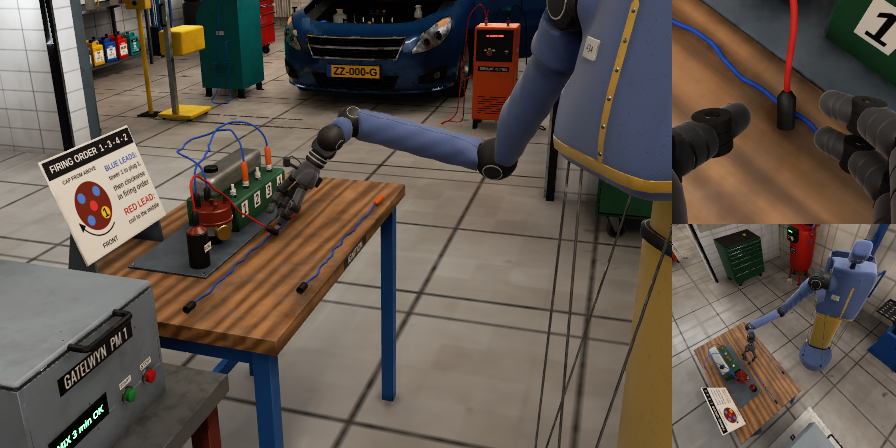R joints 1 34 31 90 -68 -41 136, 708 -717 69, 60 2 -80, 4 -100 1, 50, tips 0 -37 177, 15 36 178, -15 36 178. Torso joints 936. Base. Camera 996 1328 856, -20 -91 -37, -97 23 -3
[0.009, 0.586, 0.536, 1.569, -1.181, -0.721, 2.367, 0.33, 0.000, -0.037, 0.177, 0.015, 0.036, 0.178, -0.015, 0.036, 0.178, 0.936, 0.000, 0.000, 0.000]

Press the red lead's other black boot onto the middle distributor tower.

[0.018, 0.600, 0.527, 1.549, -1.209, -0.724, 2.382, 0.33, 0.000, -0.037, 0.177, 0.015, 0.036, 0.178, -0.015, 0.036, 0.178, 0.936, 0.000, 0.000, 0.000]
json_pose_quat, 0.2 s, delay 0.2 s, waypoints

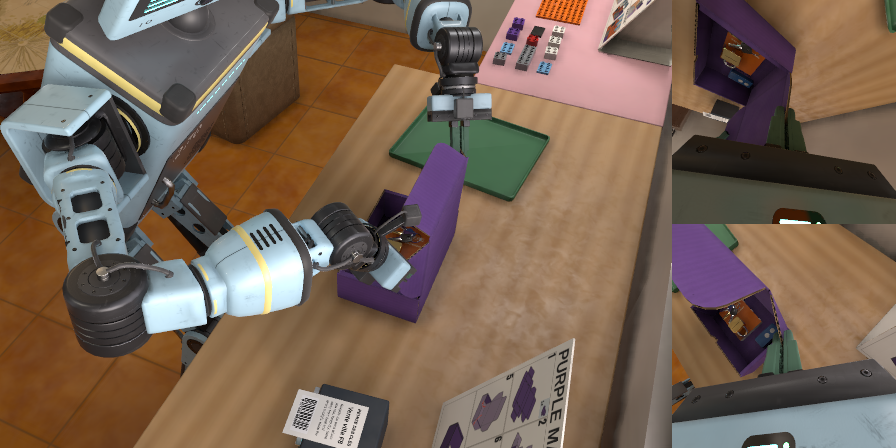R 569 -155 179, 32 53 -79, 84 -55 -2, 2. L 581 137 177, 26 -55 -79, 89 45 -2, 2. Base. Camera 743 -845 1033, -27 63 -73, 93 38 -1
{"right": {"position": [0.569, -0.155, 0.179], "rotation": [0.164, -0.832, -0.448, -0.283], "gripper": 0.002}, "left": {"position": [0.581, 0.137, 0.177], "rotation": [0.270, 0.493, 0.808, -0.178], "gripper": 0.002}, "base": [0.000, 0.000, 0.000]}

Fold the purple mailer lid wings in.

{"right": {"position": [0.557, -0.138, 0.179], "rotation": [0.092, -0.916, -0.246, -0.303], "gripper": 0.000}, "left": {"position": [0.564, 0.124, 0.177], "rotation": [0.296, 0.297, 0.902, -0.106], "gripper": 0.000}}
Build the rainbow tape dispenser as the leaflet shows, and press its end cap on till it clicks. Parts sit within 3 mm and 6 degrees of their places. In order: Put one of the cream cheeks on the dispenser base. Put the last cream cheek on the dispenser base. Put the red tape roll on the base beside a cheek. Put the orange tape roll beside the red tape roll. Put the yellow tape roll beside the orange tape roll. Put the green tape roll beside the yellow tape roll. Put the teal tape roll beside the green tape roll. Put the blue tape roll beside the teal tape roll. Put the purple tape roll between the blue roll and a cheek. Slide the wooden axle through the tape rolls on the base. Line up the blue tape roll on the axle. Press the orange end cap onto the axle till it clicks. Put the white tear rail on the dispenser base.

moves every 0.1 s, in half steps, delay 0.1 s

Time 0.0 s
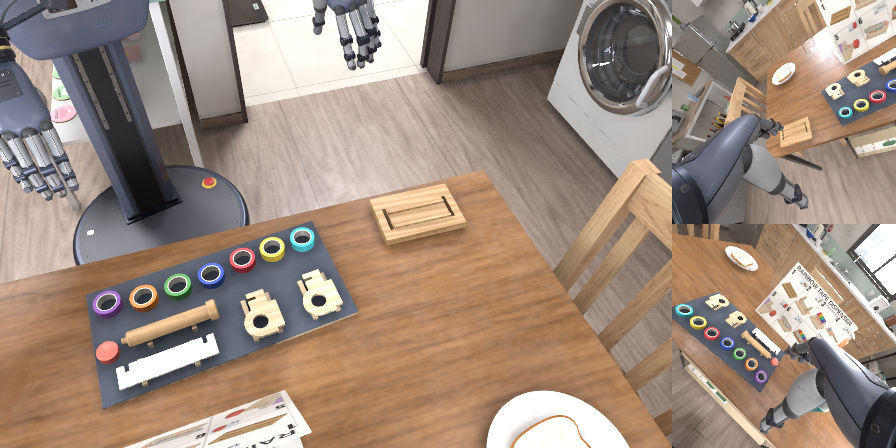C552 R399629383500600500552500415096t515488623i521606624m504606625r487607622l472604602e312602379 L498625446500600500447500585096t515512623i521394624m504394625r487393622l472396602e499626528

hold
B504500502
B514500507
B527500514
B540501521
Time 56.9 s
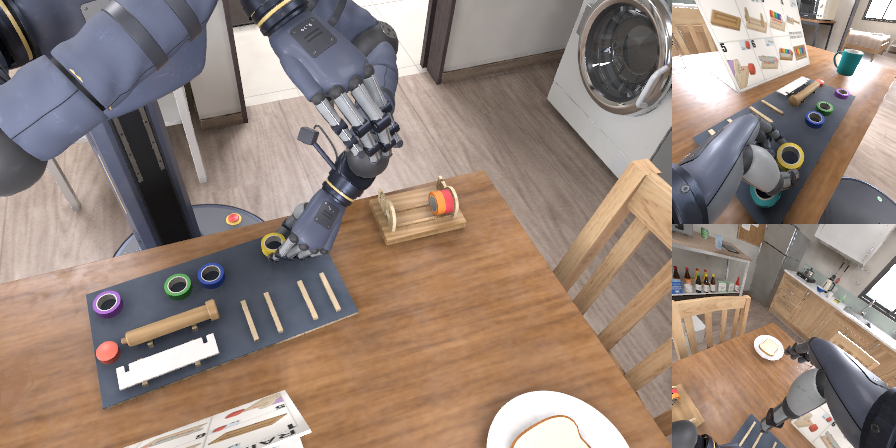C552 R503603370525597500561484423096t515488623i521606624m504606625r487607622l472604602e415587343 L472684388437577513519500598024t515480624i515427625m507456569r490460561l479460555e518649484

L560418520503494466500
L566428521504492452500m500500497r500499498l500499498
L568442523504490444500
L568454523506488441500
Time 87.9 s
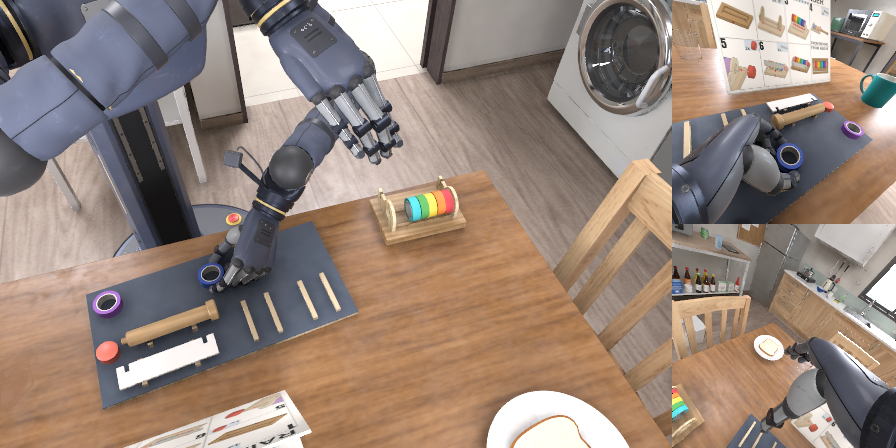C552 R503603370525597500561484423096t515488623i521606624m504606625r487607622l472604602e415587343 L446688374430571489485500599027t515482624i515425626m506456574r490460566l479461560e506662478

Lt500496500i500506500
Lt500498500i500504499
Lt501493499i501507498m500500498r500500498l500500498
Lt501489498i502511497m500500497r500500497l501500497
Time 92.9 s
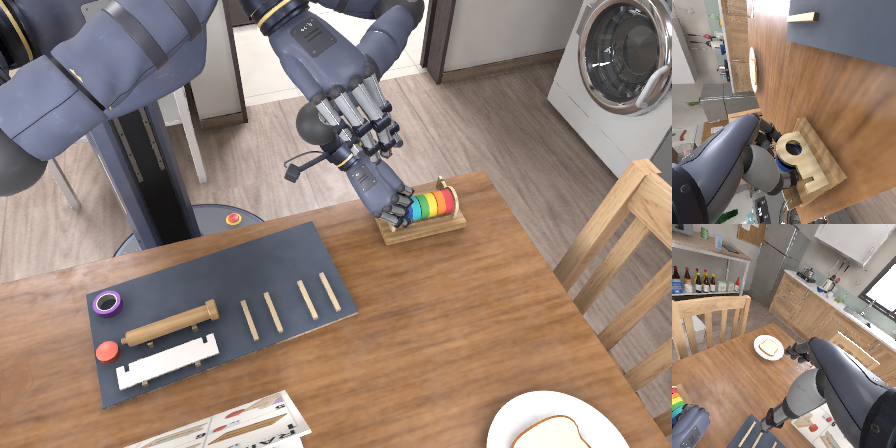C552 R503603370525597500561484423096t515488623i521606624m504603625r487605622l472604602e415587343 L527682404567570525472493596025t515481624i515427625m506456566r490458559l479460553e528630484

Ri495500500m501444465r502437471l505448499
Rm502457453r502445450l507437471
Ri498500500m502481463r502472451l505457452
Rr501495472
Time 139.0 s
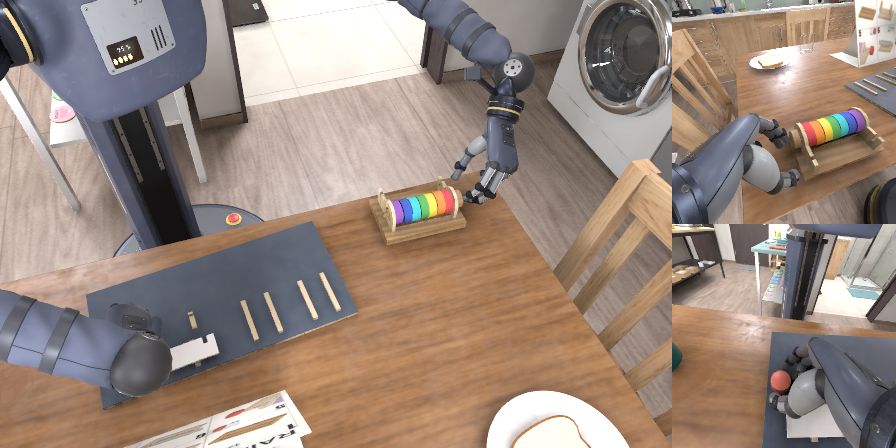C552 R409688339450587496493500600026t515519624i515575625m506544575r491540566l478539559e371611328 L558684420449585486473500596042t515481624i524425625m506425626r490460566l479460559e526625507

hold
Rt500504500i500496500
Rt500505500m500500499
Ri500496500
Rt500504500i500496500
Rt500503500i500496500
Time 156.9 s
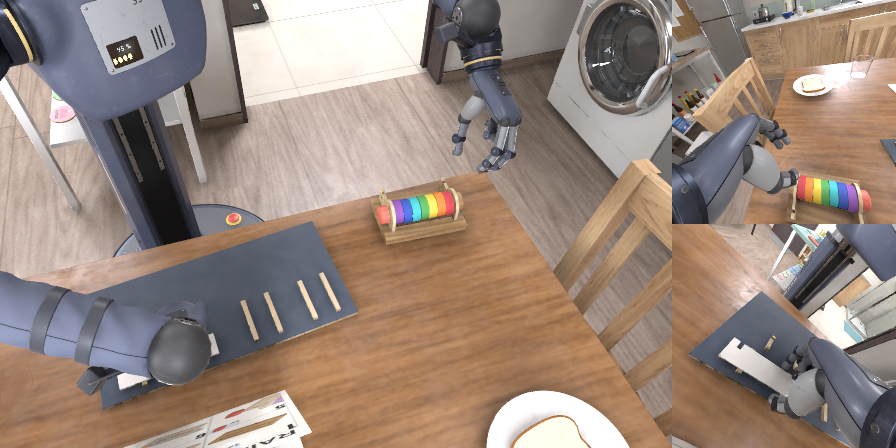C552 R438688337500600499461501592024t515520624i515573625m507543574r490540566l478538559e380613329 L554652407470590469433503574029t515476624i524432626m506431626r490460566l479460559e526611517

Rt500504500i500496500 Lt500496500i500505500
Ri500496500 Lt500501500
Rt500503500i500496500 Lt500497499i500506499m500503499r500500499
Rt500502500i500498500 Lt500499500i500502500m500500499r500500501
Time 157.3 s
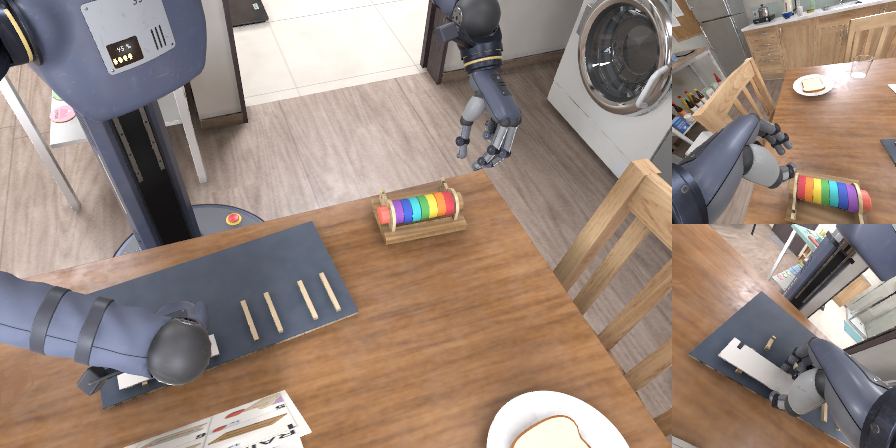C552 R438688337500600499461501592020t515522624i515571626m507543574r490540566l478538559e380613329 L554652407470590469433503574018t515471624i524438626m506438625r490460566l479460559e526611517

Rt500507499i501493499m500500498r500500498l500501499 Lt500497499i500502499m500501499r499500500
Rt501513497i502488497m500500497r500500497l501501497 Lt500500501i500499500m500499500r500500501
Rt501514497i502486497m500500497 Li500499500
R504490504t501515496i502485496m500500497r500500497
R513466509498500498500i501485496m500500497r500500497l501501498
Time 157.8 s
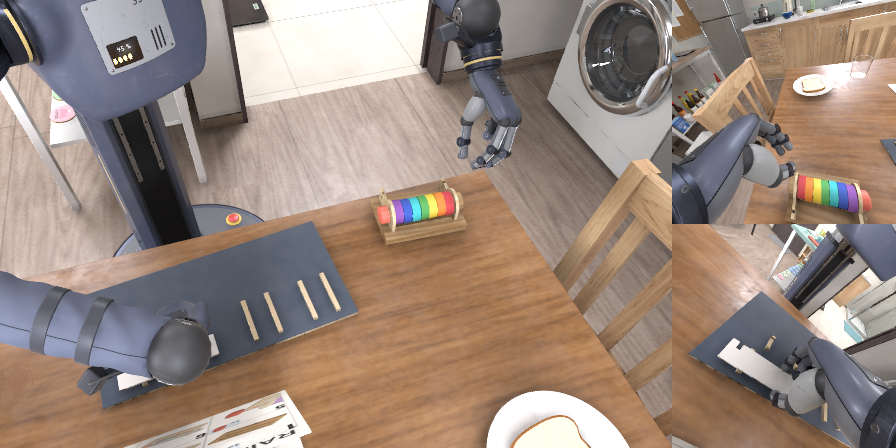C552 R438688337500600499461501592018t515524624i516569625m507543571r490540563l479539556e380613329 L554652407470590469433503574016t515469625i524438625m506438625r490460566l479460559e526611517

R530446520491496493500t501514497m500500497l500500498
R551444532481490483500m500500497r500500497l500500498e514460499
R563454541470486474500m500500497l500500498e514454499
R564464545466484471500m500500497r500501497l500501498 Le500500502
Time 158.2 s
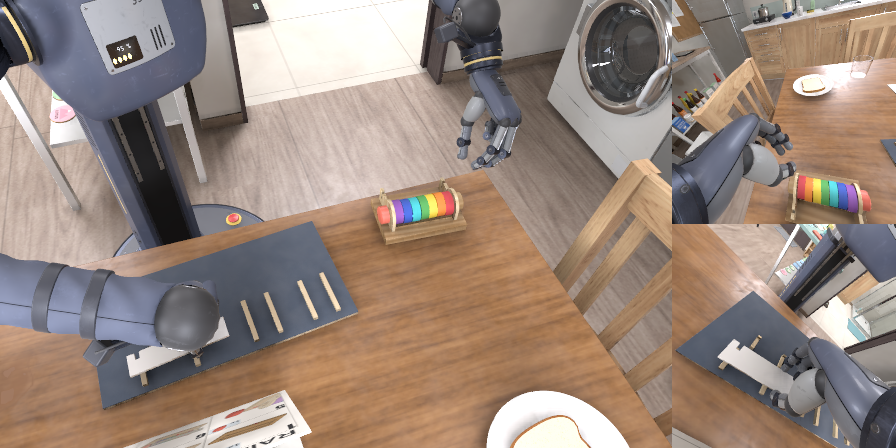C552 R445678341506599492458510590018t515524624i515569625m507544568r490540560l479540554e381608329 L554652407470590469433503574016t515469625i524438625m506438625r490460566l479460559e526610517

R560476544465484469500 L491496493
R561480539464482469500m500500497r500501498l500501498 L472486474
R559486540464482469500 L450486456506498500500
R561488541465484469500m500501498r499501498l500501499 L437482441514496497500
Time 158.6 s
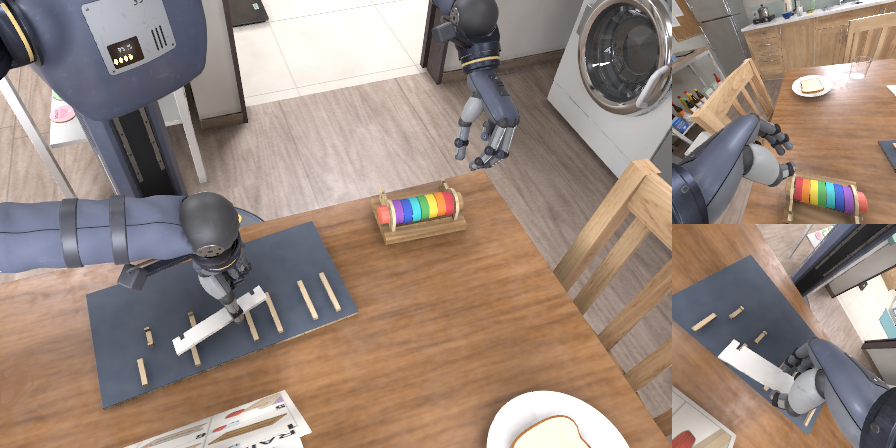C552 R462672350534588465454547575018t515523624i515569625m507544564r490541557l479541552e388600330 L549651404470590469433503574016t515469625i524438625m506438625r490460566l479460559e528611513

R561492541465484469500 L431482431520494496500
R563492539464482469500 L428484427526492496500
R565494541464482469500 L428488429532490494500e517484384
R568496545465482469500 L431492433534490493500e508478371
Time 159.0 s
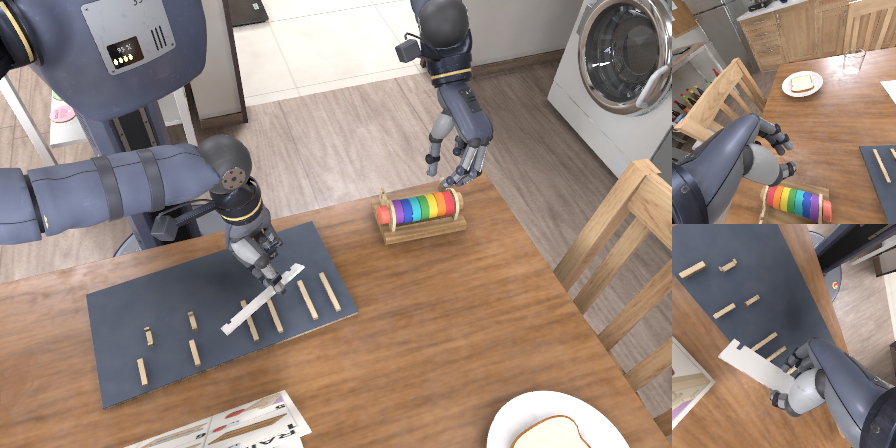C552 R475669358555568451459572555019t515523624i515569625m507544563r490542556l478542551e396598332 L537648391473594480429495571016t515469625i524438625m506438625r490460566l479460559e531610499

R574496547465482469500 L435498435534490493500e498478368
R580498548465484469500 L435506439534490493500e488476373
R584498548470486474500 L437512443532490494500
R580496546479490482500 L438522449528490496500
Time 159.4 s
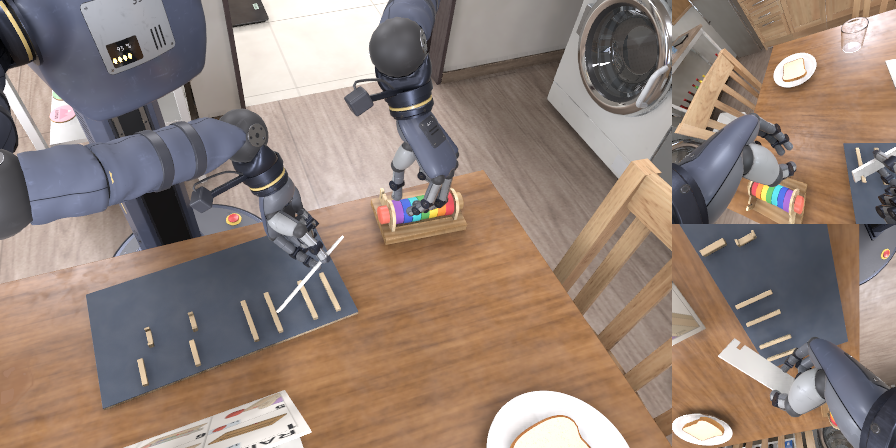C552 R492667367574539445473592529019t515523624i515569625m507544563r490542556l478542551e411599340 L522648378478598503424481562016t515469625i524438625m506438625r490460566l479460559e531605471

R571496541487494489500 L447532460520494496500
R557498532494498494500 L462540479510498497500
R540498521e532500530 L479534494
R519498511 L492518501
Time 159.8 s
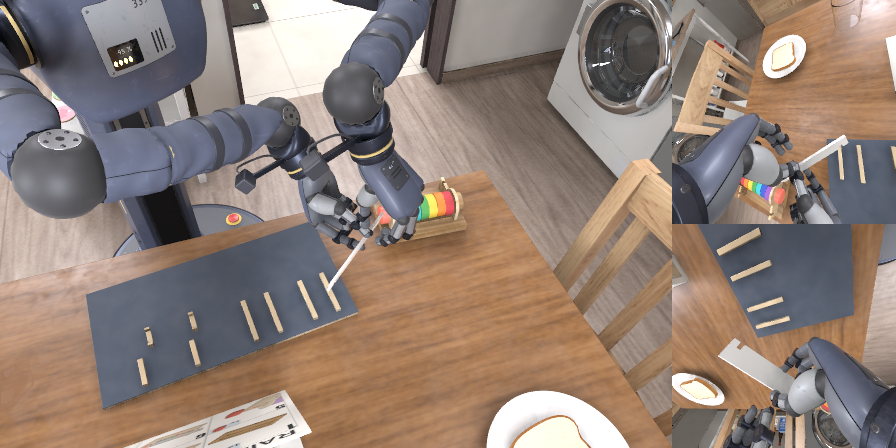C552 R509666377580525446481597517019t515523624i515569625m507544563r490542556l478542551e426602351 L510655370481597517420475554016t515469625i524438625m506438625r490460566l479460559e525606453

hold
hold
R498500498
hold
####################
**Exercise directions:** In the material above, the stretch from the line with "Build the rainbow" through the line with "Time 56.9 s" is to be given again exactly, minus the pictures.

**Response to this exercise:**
Build the rainbow tape dispenser as the leaflet shows, and press its end cap on till it clicks. Parts sit within 3 mm and 6 degrees of their places. In order: Put one of the cream cheeks on the dispenser base. Put the last cream cheek on the dispenser base. Put the red tape roll on the base beside a cheek. Put the orange tape roll beside the red tape roll. Put the yellow tape roll beside the orange tape roll. Put the green tape roll beside the yellow tape roll. Put the teal tape roll beside the green tape roll. Put the blue tape roll beside the teal tape roll. Put the purple tape roll between the blue roll and a cheek. Slide the wooden axle through the tape rolls on the base. Line up the blue tape roll on the axle. Press the orange end cap onto the axle till it clicks. Put the white tear rail on the dispenser base.

moves every 0.1 s, in half steps, delay 0.1 s

Time 0.0 s
C552 R399629383500600500552500415096t515488623i521606624m504606625r487607622l472604602e312602379 L498625446500600500447500585096t515512623i521394624m504394625r487393622l472396602e499626528

hold
B504500502
B514500507
B527500514
B540501521
Time 56.9 s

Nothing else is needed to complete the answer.